A satellite attitude control error or a phenomenon in which the directing direction is shifted due to thermal deformation of the reflecting mirror corresponds to a change in the direction of the electric vector X _{RFS in} equation (2). Therefore, even in this case, the weighting coefficient compensated for the deviation in the directivity direction is reproduced by changing (reconstructing) the weighting coefficient (here, the weighting coefficient vector 14) so that the right side of the equation (2) becomes zero. Can be achieved. Unlike other communication beams, this null beam need not be limited to communication applications.

Hereinafter, an operation of the antenna beam directing device according to the embodiment of the present invention will be described.
As described above, the operation for generating the beam generation signal Y18 is an inner product operation of the input signal vector 13 and the weighting coefficient vector 14, and thus a product-sum operation of the signal and the weighting coefficient. Since these are executed as digital arithmetic processing, even if the number of beams and the number of radiating elements are increased, there is an advantage that the scale of the apparatus can be saved only by an increase in calculation.
The beacon signal output YFRS 19 that has received a signal from a ground station whose installation location is known in advance by a null beam is input to the weighting reconstruction circuit 15 in order to minimize the signal. The weighting reconstruction circuit 15 updates (reconstructs) the weighting coefficient based on the directivity axis deviation information. This reconstruction of the weighting factor corresponds to a change in the phase component of the complex quantity.
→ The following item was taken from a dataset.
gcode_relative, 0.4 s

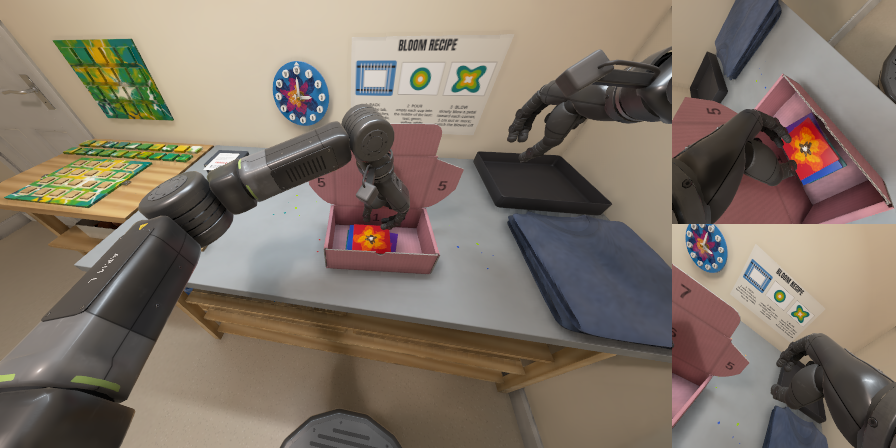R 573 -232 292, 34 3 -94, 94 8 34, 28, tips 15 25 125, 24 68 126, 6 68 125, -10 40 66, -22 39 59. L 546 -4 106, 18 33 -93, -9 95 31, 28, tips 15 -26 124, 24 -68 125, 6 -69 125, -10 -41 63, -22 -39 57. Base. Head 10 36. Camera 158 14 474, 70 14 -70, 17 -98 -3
FIG. 2 is an explanatory diagram showing an example of the antenna beam directing device according to the embodiment of the present invention.
The figure shows a geostationary satellite 20 (mounted with an antenna beam directing device according to an embodiment of the present invention), an earth 21, an antenna irradiation area 22, and a ground beacon transmitting station 23.
In the satellite attitude control system, the beam pointing accuracy is about 0.1 to 0.2 °. On the other hand, the satellite beam pointing accuracy requirement in recent years is about 0.05 ° or less, and as the reflector becomes larger, this requirement becomes more severe and becomes 0.03 ° or less. It is essential to do.
The array feed system is designed to cover the irradiation area 22, has a high gain with respect to the location of the ground station beacon transmission station 23 in a part of the area, and the formation of the null beam does not require an additional antenna. Is feasible. In general, the attitude control error of the satellite is the largest around the yaw axis (Y axis), and the effect is greater as the prospective angle of both is larger. In the embodiment shown in FIG. 2, only one terrestrial beacon station is provided, but in general, two or more terrestrial beacon stations may be arranged.
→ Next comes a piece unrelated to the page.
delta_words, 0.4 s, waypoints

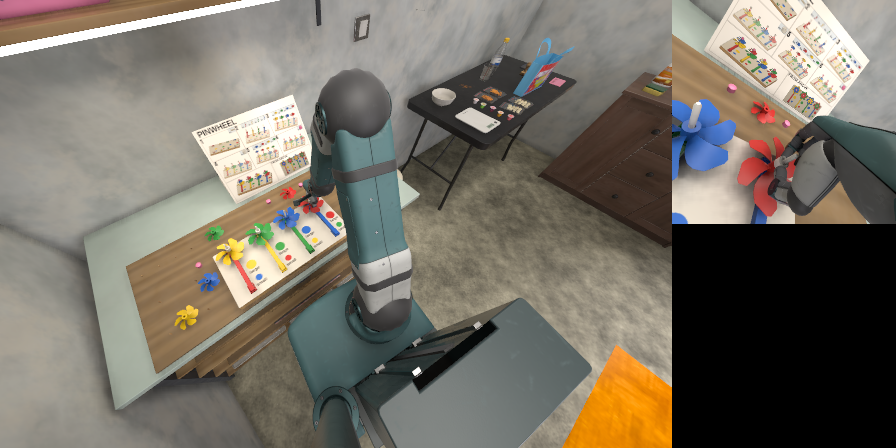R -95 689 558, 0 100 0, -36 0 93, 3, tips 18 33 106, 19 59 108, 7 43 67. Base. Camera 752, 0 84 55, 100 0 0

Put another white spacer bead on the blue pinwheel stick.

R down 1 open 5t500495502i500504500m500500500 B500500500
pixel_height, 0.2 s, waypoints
FIG. 3 is a configuration diagram showing a detailed device configuration example and an implementation example of the antenna beam directing device according to the embodiment of the present invention.
In the device configuration example shown in the figure, the power feeding unit includes a receiving element (feed) 31, a low noise amplifier (LNA) 32, a frequency converter (DNC) 33, an AD converter (ADC) 34, and a digital beam. A forming circuit (DBF) 35 and a weighting regeneration circuit 36 are provided.
The product-sum operation of the input signal vector of the input signal vector 13 and the weighting coefficient of the weighting coefficient vector 14 is performed by the digital beam forming circuit 35. The digital beam forming circuit 35 can generate a large number of beams (multi-beam generation) at the same time.
In the digital beam forming of the digital beam forming circuit 35, it is possible to generate a null beam in the direction of the beacon station.
If the null beam to the beacon station is correctly directed, the null beam output is zero as described above. However, a two-dimensional error signal is generated as the null beam deviates from the direction of the beacon station due to the attitude of the satellite and the thermal deformation of the reflector. The null beam and the normal beam for detecting the error signal are detected and normalized with the normal beam signal. This is to identify whether a simple beacon signal drop or an error signal drop.

This two-dimensional error signal is expressed by equations (3) and (4).
X = K _X・ θ ・ sinΦ …………… （3）
Y = K _Y・ θ ・ cosΦ …………… （4）
Here, K is a parameter indicating the error sensitivity in each direction, and has a larger error sensitivity than a normal beam (sum signal). That is, the spatial angular resolution for identifying the beacon arrival direction can be increased.

FIG. 4 is an explanatory diagram showing a closed loop of digital processing steps for resetting the weighting coefficient.
FIG. 5 is an explanatory diagram showing the relationship between the antenna directivity direction and the beacon arrival direction.
When the arrival direction of the beacon wave deviates from the antenna directing direction, an error signal is generated according to the equations (3) and (4). The detection signal increases in proportion to the amount of deviation in the pointing direction, and the detection signal increases as the error sensitivity increases, and the pointing direction can be recognized by the polarity of each signal. The error signals represented by the equations (3) and (4) are converted into weighted phase component change values by the weighting regeneration circuit 36 to slightly change the multi-beam pointing direction.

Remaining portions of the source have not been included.